Von diesen Gestalten fühlte er sich angezogen, diese steinernen und hölzernen Figuren dachte er sich gerne in geheimnisvoller Beziehung zu seiner Person, etwa als unsterbliche allwissende Paten, Beschützer und Wegweiser seines Lebens. Ebenso spürte er eine Liebe und eine geheime holde Beziehung zu den Säulen und Kapitälen der Fenster und Türen, den Ornamenten der Altäre, zu diesen schön profilierten Stäben und Kränzen, zu diesen Blumen und krautig wuchernden Blättern, die aus dem Stein der Säulen brachen und sich so sprechend und eindringlich falteten. Es schien ihm ein wertvolles, inniges Geheimnis: daß es außer der Natur, ihren Pflanzen und Tieren noch diese zweite, stumme, von Menschen gemachte Natur gab, diese Menschen, Tiere und Pflanzen aus Stein und Holz. Nicht selten brachte er eine Freistunde damit hin, diese Figuren, Tierköpfe und Blätterbündel nachzuzeichnen, und auch wirkliche Blumen, Pferde, Menschengesichter versuchte er manchmal zu zeichnen.
Und sehr liebte er die Kirchengesänge, namentlich die Marienlieder. Er liebte den festen strengen Gang dieser Gesänge, ihre immer wiederkehrenden Anflehungen und Lobpreisungen. Er konnte ihrem ehrwürdigen Sinn anbetend folgen oder konnte auch, des Sinnes vergessend, nur die feierlichen Maße dieser Verse lieben und sich von ihnen erfüllen lassen, von den langgezogenen tiefen Tönen, von den vollen tönenden Vokalen, von den frommen Wiederholungen. Im innersten Herzen liebte er nicht die Gelehrsamkeit, nicht Grammatik und Logik, obwohl auch sie ihre Schönheit hatten, sondern mehr liebte er die Bilder- und Klangwelt der Liturgie.

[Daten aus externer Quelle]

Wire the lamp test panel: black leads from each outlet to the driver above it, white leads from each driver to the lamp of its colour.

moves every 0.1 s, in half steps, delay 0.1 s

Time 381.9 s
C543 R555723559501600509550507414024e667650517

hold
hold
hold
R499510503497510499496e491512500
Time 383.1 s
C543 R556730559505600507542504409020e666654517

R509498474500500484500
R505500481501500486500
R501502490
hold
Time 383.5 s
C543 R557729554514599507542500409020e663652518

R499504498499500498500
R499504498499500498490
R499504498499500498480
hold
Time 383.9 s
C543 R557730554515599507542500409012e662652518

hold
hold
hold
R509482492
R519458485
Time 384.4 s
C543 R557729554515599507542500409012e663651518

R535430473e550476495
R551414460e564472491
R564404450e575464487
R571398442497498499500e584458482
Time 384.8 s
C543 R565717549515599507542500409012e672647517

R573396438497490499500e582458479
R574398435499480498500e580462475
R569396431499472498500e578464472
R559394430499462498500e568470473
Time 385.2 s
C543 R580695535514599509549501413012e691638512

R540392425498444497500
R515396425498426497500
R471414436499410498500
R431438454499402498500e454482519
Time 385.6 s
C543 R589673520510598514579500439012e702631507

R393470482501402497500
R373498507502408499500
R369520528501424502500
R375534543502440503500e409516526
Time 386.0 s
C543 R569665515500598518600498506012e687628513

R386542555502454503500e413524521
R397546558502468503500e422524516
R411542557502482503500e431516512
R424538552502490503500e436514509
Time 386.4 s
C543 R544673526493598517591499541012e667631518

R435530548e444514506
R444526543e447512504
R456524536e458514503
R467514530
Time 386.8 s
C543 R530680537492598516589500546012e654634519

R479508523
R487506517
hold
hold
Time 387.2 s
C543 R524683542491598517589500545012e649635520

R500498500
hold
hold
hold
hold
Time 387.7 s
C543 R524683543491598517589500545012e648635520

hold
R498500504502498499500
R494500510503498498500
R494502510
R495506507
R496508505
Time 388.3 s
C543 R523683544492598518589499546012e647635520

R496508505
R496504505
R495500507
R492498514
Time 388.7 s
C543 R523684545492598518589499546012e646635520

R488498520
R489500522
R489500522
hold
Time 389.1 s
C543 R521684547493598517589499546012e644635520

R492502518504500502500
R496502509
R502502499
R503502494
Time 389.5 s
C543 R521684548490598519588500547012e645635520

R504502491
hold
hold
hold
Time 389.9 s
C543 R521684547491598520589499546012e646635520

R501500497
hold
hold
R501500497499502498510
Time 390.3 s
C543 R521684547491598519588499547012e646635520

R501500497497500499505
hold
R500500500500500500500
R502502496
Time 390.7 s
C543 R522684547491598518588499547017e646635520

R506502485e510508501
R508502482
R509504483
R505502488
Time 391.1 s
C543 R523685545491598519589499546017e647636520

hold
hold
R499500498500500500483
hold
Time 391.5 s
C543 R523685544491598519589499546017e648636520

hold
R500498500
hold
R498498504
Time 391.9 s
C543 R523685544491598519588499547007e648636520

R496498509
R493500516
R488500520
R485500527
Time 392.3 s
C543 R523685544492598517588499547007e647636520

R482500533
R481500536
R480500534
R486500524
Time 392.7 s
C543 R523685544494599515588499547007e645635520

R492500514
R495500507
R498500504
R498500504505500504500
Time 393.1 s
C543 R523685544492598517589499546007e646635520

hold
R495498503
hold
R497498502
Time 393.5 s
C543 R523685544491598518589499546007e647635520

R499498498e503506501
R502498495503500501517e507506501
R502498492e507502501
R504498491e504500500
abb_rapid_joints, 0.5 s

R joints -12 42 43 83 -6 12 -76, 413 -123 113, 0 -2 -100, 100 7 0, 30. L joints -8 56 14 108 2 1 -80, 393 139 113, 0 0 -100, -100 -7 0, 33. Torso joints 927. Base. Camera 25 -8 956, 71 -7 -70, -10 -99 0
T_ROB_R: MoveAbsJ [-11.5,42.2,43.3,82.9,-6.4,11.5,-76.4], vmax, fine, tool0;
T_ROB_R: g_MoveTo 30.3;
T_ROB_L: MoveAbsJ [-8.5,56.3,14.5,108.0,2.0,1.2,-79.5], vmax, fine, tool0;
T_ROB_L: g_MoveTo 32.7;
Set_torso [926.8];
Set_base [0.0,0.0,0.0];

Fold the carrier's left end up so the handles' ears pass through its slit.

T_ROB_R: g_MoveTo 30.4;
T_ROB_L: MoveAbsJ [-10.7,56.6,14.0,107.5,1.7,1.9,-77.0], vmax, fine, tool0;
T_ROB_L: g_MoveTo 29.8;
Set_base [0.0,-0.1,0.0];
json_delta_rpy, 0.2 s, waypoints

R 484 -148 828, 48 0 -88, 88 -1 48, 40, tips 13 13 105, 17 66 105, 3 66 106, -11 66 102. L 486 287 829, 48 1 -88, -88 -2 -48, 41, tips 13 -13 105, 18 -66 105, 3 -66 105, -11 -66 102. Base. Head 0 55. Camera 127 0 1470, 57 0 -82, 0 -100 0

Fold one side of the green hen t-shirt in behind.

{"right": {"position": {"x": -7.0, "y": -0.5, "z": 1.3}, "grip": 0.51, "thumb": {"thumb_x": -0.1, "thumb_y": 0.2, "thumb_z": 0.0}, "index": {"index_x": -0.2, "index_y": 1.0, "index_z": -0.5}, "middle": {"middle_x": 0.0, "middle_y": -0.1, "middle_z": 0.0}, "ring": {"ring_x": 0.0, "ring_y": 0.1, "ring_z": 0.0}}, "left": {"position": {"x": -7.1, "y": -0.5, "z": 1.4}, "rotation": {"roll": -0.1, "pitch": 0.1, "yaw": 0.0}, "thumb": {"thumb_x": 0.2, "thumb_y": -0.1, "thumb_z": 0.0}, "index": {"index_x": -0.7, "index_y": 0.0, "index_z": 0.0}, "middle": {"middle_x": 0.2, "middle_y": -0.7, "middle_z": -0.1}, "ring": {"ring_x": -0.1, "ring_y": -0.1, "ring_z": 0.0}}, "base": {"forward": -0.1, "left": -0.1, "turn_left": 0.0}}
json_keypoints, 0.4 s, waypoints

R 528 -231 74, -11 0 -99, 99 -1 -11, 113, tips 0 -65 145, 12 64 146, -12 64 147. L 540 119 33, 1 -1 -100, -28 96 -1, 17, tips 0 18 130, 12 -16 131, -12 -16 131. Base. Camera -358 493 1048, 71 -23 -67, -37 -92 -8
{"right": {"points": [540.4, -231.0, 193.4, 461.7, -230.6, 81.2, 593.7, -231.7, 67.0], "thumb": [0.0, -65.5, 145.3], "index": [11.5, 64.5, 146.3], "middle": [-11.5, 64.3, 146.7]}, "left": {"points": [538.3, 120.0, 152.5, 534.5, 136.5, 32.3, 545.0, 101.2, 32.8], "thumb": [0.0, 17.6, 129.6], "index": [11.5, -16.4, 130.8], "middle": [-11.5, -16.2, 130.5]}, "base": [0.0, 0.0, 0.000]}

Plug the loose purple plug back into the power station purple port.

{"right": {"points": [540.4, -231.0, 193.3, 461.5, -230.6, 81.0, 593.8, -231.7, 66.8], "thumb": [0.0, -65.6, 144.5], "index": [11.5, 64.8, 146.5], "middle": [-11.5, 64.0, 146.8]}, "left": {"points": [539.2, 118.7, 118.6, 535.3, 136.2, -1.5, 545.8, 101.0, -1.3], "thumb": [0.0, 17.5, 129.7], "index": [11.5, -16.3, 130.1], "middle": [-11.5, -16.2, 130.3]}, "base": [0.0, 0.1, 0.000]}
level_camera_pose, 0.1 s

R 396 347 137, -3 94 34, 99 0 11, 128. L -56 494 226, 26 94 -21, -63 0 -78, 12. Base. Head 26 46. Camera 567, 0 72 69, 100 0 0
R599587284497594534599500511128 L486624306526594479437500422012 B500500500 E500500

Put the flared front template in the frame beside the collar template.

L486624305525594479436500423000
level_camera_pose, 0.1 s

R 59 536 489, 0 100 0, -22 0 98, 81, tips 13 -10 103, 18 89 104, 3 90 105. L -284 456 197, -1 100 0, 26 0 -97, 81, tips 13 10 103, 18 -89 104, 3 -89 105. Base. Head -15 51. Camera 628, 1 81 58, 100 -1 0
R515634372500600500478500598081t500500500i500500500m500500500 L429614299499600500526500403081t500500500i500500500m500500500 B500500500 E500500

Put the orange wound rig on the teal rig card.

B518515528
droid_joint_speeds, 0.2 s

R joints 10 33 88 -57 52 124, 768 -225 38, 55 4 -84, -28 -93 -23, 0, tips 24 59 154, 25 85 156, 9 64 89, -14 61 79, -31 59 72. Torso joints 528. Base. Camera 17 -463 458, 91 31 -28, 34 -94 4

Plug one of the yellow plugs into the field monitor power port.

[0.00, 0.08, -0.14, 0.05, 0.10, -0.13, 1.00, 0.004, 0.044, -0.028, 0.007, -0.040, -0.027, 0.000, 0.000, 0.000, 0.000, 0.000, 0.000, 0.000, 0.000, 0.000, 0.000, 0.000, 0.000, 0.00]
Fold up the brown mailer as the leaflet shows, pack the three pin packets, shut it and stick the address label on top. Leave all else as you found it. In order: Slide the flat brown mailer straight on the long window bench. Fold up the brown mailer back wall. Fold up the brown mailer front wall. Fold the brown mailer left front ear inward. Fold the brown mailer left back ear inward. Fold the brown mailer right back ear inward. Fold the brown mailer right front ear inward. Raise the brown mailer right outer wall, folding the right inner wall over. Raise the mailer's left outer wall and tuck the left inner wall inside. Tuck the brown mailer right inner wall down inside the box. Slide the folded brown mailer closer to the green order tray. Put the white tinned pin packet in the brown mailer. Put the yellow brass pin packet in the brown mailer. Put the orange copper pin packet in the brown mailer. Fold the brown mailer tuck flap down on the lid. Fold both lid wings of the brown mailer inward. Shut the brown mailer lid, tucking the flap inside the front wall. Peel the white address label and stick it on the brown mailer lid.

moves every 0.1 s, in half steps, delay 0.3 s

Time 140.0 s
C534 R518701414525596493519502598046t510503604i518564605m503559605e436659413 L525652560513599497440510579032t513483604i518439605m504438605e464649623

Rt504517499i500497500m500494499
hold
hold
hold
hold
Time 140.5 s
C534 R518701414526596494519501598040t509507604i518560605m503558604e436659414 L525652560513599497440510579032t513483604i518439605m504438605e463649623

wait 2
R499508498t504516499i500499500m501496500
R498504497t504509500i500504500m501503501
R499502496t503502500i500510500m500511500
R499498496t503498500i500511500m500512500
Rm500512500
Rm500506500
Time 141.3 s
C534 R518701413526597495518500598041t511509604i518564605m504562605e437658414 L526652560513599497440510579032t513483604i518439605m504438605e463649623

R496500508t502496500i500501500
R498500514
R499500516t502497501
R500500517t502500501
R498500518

Jmmer wieder unterbrach er auch für Augenblicke die zwischen ihm und den Mitschülern eingetretene Entfremdung. Auf die Dauer war es ihm ärgerlich und langweilig, von Ablehnung und Kühle umgeben zu sein; immer wieder brachte er einen mürrischen Pultnachbarn zum Lachen, einen schweigsamen Bettnachbarn zum Plaudern, gab sich eine Stunde lang Mühe, warb und war lieb und gewann ein paar Augen, ein paar Gesichter, ein paar Herzen für eine Weile; für sich zurück. Zweimal erreichte er es durch solche Annäherungen, sehr wider seine Absicht, daß er wieder aufgefordert wurde, mit »ins Dorf zu gehen«. Da erschrak er und zuckte rasch zurück. Nein, er ging nicht mehr ins Dorf, und es war ihm gelungen, das Mädchen mit den Zöpfen zu vergessen, ihrer nie mehr zu gedenken, oder doch beinahe nie mehr.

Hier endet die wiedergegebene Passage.